Build Performance

Debugging Build Performance


soong_ui has tracing built in, so that every build execution‘s trace can be viewed. Just open $OUT_DIR/build.trace.gz in Chrome’s chrome://tracing, or with catapult's trace viewer. The last few traces are stored in build.trace.#.gz (larger numbers are older). The associated logs are stored in soong.#.log and verbose.#.log.gz.

trace example

Critical path

soong_ui logs the wall time of the longest dependency chain compared to the elapsed wall time in $OUT_DIR/soong.log. For example:

critical path took 3m10s
elapsed time 5m16s
perfect parallelism ratio 60%
critical path:
    0:00 build out/target/product/generic_arm64/obj/FAKE/sepolicy_neverallows_intermediates/policy_2.conf
    0:04 build out/target/product/generic_arm64/obj/FAKE/sepolicy_neverallows_intermediates/sepolicy_neverallows
    0:13 build out/target/product/generic_arm64/obj/ETC/plat_sepolicy.cil_intermediates/plat_sepolicy.cil
    0:01 build out/target/product/generic_arm64/obj/ETC/plat_pub_versioned.cil_intermediates/plat_pub_versioned.cil
    0:02 build out/target/product/generic_arm64/obj/ETC/vendor_sepolicy.cil_intermediates/vendor_sepolicy.cil
    0:16 build out/target/product/generic_arm64/obj/ETC/sepolicy_intermediates/sepolicy
    0:00 build out/target/product/generic_arm64/obj/ETC/plat_seapp_contexts_intermediates/plat_seapp_contexts
    0:00 Install: out/target/product/generic_arm64/system/etc/selinux/plat_seapp_contexts
    0:02 build out/target/product/generic_arm64/obj/NOTICE.txt
    0:00 build out/target/product/generic_arm64/obj/NOTICE.xml.gz
    0:00 build out/target/product/generic_arm64/system/etc/NOTICE.xml.gz
    0:01 Installed file list: out/target/product/generic_arm64/installed-files.txt
    1:00 Target system fs image: out/target/product/generic_arm64/obj/PACKAGING/systemimage_intermediates/system.img
    0:01 Install system fs image: out/target/product/generic_arm64/system.img
    0:01 Target vbmeta image: out/target/product/generic_arm64/vbmeta.img
    1:26 Package target files: out/target/product/generic_arm64/obj/PACKAGING/target_files_intermediates/
    0:01 Package: out/target/product/generic_arm64/
    0:01 Dist: /buildbot/dist_dirs/aosp-master-linux-aosp_arm64-userdebug/6663974/

If the elapsed time is much longer than the critical path then additional parallelism on the build machine will improve total build times. If there are long individual times listed in the critical path then improving build times for those steps or adjusting dependencies so that those steps can run earlier in the build graph will improve total build times.

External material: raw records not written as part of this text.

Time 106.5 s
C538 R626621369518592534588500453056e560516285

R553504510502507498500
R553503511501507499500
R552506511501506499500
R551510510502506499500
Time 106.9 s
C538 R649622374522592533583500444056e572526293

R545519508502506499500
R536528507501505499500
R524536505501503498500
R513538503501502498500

Soong proper (i.e., soong_build executable that processes the blueprint files) can be traced and profiled using the standard Go tools. It understands the -trace, -cpuprofile, and -memprofile command line arguments. Setting SOONG_PROFILE_CPU and/or SOONG_PROFILE_MEM environment variables for the build enables respective profiling, e.g., running

SOONG_PROFILE_CPU=/tmp/foo m ..._

saves CPU profile for each Soong invocation in /tmp/foo.step file, where step is Soong execution step. The main step is build. The others as bp2build_files, bp2build_workspace, modulegraph, queryview, api_bp2build, soong_docs (not all of them necessarily run during the build). The profiles can be inspected with go tool pprof from the command line or with Run>Open Profiler Snapshot in IntelliJ IDEA.

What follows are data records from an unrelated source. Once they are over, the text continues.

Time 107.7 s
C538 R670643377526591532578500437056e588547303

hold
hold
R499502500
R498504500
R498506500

In general, the slow path of reading files isn‘t particularly performance sensitive, since it doesn’t need to happen on every build. It is important for the fast-path (detecting whether it needs to regenerate the ninja file) to be fast however. And it shouldn‘t hit the slow path too often -- so don’t rely on output of a $(shell) command that includes the current timestamp, or read a file that's going to change on every build.

Regen check is slow

In most cases, we've found that the fast-path is slow because all of the $(shell) commands need to be re-executed to determine if their output changed. The $OUT_DIR/verbose.log.gz contains statistics from the regen check:

verbose: *kati*: regen check time: 0.754030
verbose: *kati*: glob time (regen): 0.545859 / 43840
verbose: *kati*: shell time (regen): 0.278095 / 66 (59 unique)
verbose: *kati*:   0.012 / 1 mkdir -p out/target/product/generic && echo Android/aosp_arm/generic:R/AOSP.MASTER/$(date -d @$(cat out/build_date.txt) +%m%d%H%M):eng/test-keys >out/target/product/generic/build_fingerprint.txt && grep " " out/target/product/generic/build_fingerprint.txt
verbose: *kati*:   0.010 / 1 echo '' | tr ' ' '\n' | cat
verbose: *kati*:   0.010 / 1 cd cts/tests/framework/base/windowmanager ; find -L  * -name "" -and -not -name ".*"
verbose: *kati*:   0.010 / 1 git -C test/framework/build log -s -n 1 --format="%cd" --date=format:"%Y%m%d_%H%M%S" 2>/dev/null
verbose: *kati*:   0.009 / 2 cd development/samples/ShortcutDemo/publisher ; find -L  ../common/src -name "*.java" -and -not -name ".*"
verbose: *kati*:   0.009 / 2 cd development/samples/ShortcutDemo/launcher ; find -L  ../common/src -name "*.java" -and -not -name ".*"
verbose: *kati*:   0.009 / 1 if ! cmp -s out/target/product/generic/obj/CONFIG/kati_packaging/ out/target/product/generic/obj/CONFIG/kati_packaging/; then mv out/target/product/generic/obj/CONFIG/kati_packaging/ out/target/product/generic/obj/CONFIG/kati_packaging/; else rm out/target/product/generic/obj/CONFIG/kati_packaging/; fi
verbose: *kati*:   0.008 / 1 mkdir -p out/target/product/generic && echo R/AOSP.MASTER/$(cat out/build_number.txt):eng/test-keys >out/target/product/generic/build_thumbprint.txt && grep " " out/target/product/generic/build_thumbprint.txt
verbose: *kati*:   0.007 / 1 echo '' | tr ' ' '\n' | cat
verbose: *kati*:   0.007 / 1 uname -sm
verbose: *kati*: stat time (regen): 0.361907 / 1241

In this case, the total time spent checking was 0.75 seconds, even though the other “(regen)” numbers add up to more than that (some parts are parallelized where possible). Often times, the biggest contributor is the $(shell) times -- in this case, 66 calls took 0.27s. The top 10 longest shell functions are printed.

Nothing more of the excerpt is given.